To study the dynamics of the unfolding process, the researchers additionally marked the membrane folds with certain proteins which tend to bind to curved membranes. The researchers were able to observe that those marker proteins were enriched on the front of the migrating cell, the position where the blebs formed. Moreover, inhibiting membrane unfolding resulted in inhibition of bleb formation and migration.

In addition, the researchers discovered that a component of the cell skeleton, the actin protein, was localized to the regions where the folds formed. Actin polymerization is regulated by the protein Cdc42 such that inhibiting its activity reduces the accumulation of actin. Using a confocal microscope, they were able to observe in the living organism that if there was less Cdc42 present, fewer folds were formed. As a result, fewer blebs were formed, the cells’ motility was reduced and, as a result, they no longer reached their target. “In this way, we were able to show that the formation of folds in the cell membrane is regulated by Cdc42 and that the folds are necessary for the formation of blebs and for the cell’s motility,” says Mohammad Goudarzi.

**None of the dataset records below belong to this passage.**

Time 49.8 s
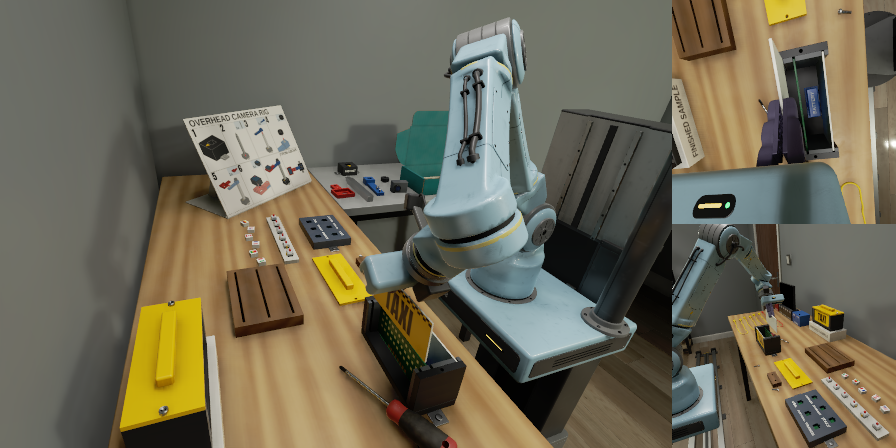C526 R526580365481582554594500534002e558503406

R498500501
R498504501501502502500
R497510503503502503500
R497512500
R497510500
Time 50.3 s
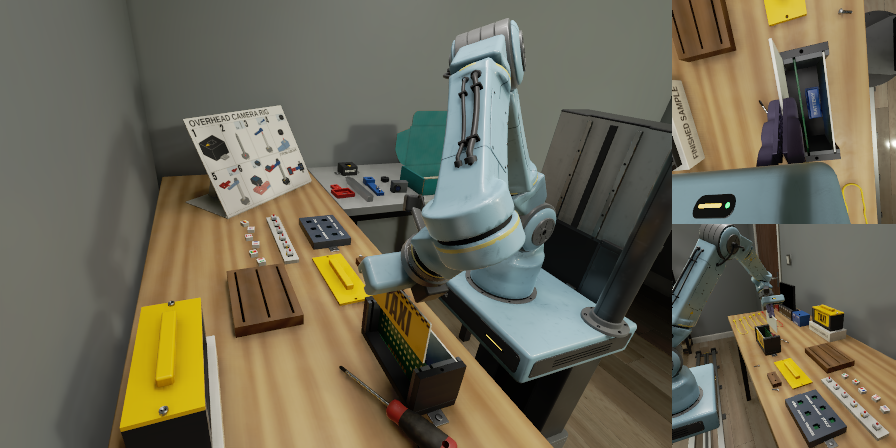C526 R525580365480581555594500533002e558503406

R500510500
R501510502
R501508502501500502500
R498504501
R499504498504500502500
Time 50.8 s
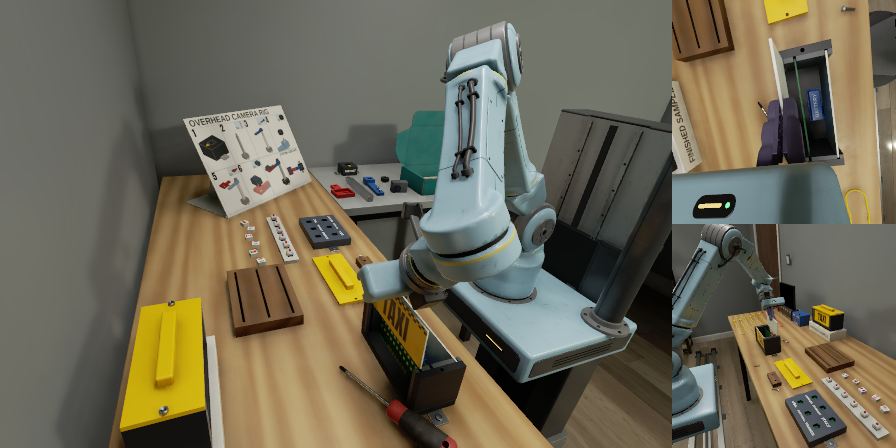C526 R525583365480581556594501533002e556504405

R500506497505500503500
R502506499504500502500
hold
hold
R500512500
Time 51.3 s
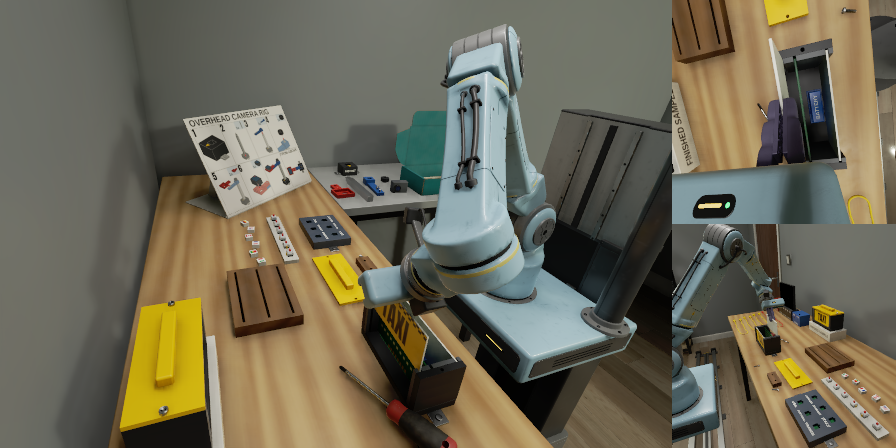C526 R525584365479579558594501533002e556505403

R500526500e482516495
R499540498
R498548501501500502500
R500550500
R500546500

“Our latest findings relating to the question of how cells move could be of general interest – both in the context of physiological processes and also in diseases,” says Erez Raz, because not only primordial germ cells, but also other types of cell form blebs when they migrate: certain cancer cells, for example, when they invade healthy tissues. Protrusions are also formed on the cell’s surface during cell division or when cells die. In the future, the new findings could be tested in other cells and organisms, making them more general and potentially relevant for possible medical applications.

The study received funding from the Cells-in-Motion Cluster of Excellence at the University of Münster, from the Interdisciplinary Centre for Clinical Research (IZKF) at Münster University, as well as from the European Research Council and the German Research Foundation (DFG).

Original publication:
Goudarzi M, Tarbashevich K, Mildner K, Begemann I, Garcia J, Paksa A, M Reichman-Fried M, Mahabaleshwar H, Blaser H, Hartwig J, Zeuschner D, Galic M, Bagnat M, Betz T, Raz E. Bleb expansion in migrating cells depends on supply of membrane from cell surface invaginations. Dev Cell 2017, DOI 10.1016/j.devcel.2017.10.030. Abstract

Background:

A number of research groups from different disciplines at the Cells-in-Motion (CiM) Cluster of Excellence collaborated on the study. A team of biologists Ied by CiM Junior Research Group Leader Dr. Milos Galic developed special proteins for marking the folds of the cell membrane and following their dynamics. A team of biophysicists led by CiM Professor Timo Betz developed a special software for making accurate measurements of the fluorescent signals on the rapidly moving cell membrane.